В индоевропейской семье ученые реконструировали праиндоевропейский корень *deik со значением показывать, от которого происходят латинское слово digitus (палец) и английские digit и digital. В алтайской языковой семье есть тюркское слово tek, означающее одинокий или единственный. В корейско-японско-айнской ветви – айнское tek и японское te, оба означающие руку. В эскимосско-алеутской ветви существуют гренландское слово tikiq – указательный палец, а в сиреникском и в аляскинском юпикском этот смысл передается словом tekeq.
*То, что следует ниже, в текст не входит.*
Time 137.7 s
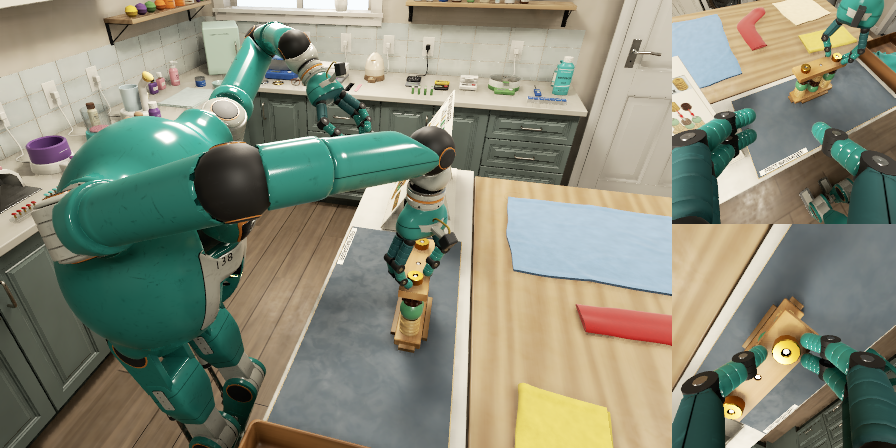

Особое значение Гринберг придавал другой группе когнатов, которая, по его мнению, представляла собой мост между евразийской макросемьей и америндскими языкам. Это группа смыслов, построенных вокруг слова «рука» и включающих такие значения, как «давать» (давать – это протягивать что-то в руке) и «мерить» (ширина ладони во многих культурах использовалась как мера, а в английском языке ладонь – это единица, в которых мерят высоту в холке у лошадей и пони). Во многих индейских языках кисть руки обозначается словами с созвучием ma или mi (алгонкинский: *mi, юто-ацтекский: *ma, текистлатекский: mane, гуато: mara). В евразийской макросемье есть общеиндоевропейский корень *me– со значением меры, откуда происходит слово «метрический», есть латинское слово manus (рука); в нивхском языке man означает «измерять пядями», а слог -ma добавляется к числительным, когда речь идет о мерах в пядях; по-корейски мера или объем называются mān.
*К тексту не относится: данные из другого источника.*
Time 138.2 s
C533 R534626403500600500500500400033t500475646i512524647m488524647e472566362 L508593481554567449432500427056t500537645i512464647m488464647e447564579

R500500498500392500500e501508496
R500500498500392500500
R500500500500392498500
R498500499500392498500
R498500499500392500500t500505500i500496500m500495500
По мнению Гринберга, евразийская и америндская были родственными макросемьями, более молодыми, чем оригинальные языки Старого Света, реликты которых мы наблюдаем в виде странных изолятов вроде баскского или бурушаски (бытует в небольшой области на северо-западе Индийского субконтинента). «Евразийско-америндская семья отражает относительно недавнюю (около 15 000 [лет до наших дней]) экспансию человека в области, освободившиеся после таяния арктической ледовой шапки. Эта семья отличается от всех других семей Старого Света, между которыми различия более глубоки и свидетельствуют о более древнем разделении», – писал Джозеф Гринберг в своей последней работе. Наверное, это его последняя шпилька в адрес критиков, утверждавших, что в историю языка нельзя проникнуть глубже чем на 5000 лет или около того: Гринберг настаивал, что может видеть в три раза дальше.
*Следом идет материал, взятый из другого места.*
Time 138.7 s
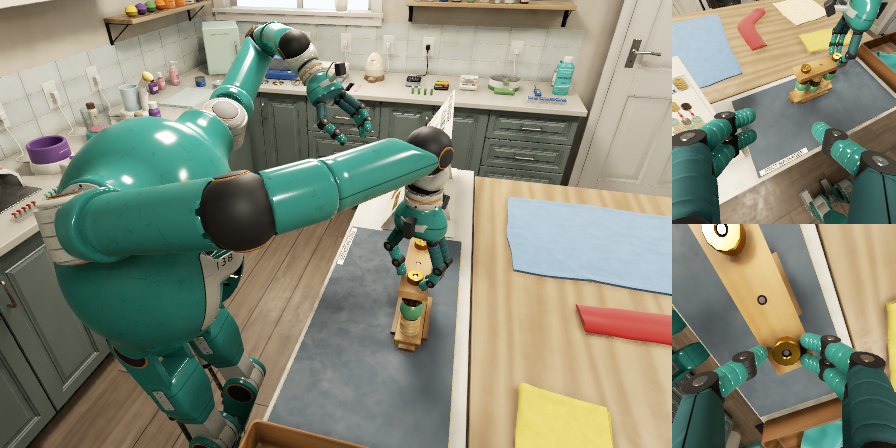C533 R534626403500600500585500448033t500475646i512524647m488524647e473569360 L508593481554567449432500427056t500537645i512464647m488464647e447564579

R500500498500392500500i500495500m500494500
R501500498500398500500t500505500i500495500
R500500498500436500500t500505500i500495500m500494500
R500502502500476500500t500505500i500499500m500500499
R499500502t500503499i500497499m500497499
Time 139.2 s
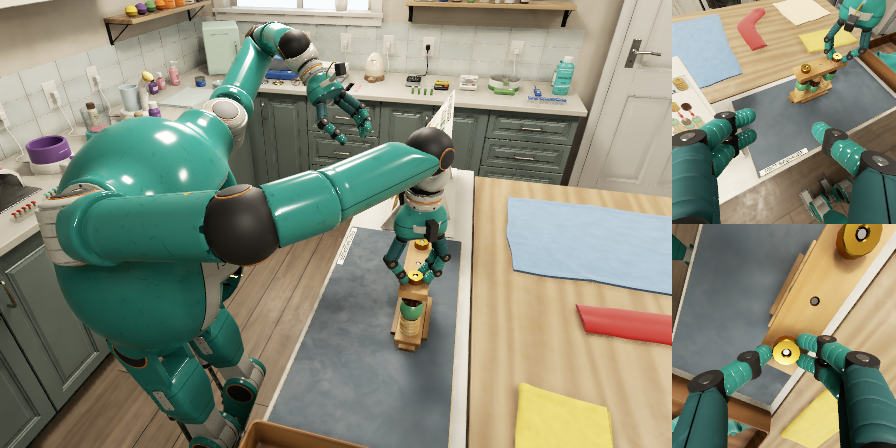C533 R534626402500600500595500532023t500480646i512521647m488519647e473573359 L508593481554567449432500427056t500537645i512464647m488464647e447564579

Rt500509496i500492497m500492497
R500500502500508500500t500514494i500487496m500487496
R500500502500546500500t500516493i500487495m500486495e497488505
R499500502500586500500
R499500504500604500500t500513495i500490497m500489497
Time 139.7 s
Ни одна тема не вызывает у лингвистов таких сомнений, как разговор о первом человеческом языке. Заводить его, по мнению ученых, бессмысленно, потому что каждый серьезный специалист знает, что историю языков нельзя реконструировать дальше, чем на 5000 лет, в самом лучшем случае – на 10 000. «С тем, что мы сегодня знаем об изменчивости языков и о вероятности, – пишет Джоанна Николс, – происхождение языков и их прошлое состояние могут быть прослежены не далее чем приблизительно на 10 000 лет назад. Сейчас разрабатываются методы, которые позволяют заглянуть в гораздо более ранние эпохи, но они не просматривают наследования. Это означает, помимо прочего, что лингвистика никогда не сможет применить филогенетический анализ в вопросе о том, когда возник язык и восходят ли все человеческие языки к единому корню».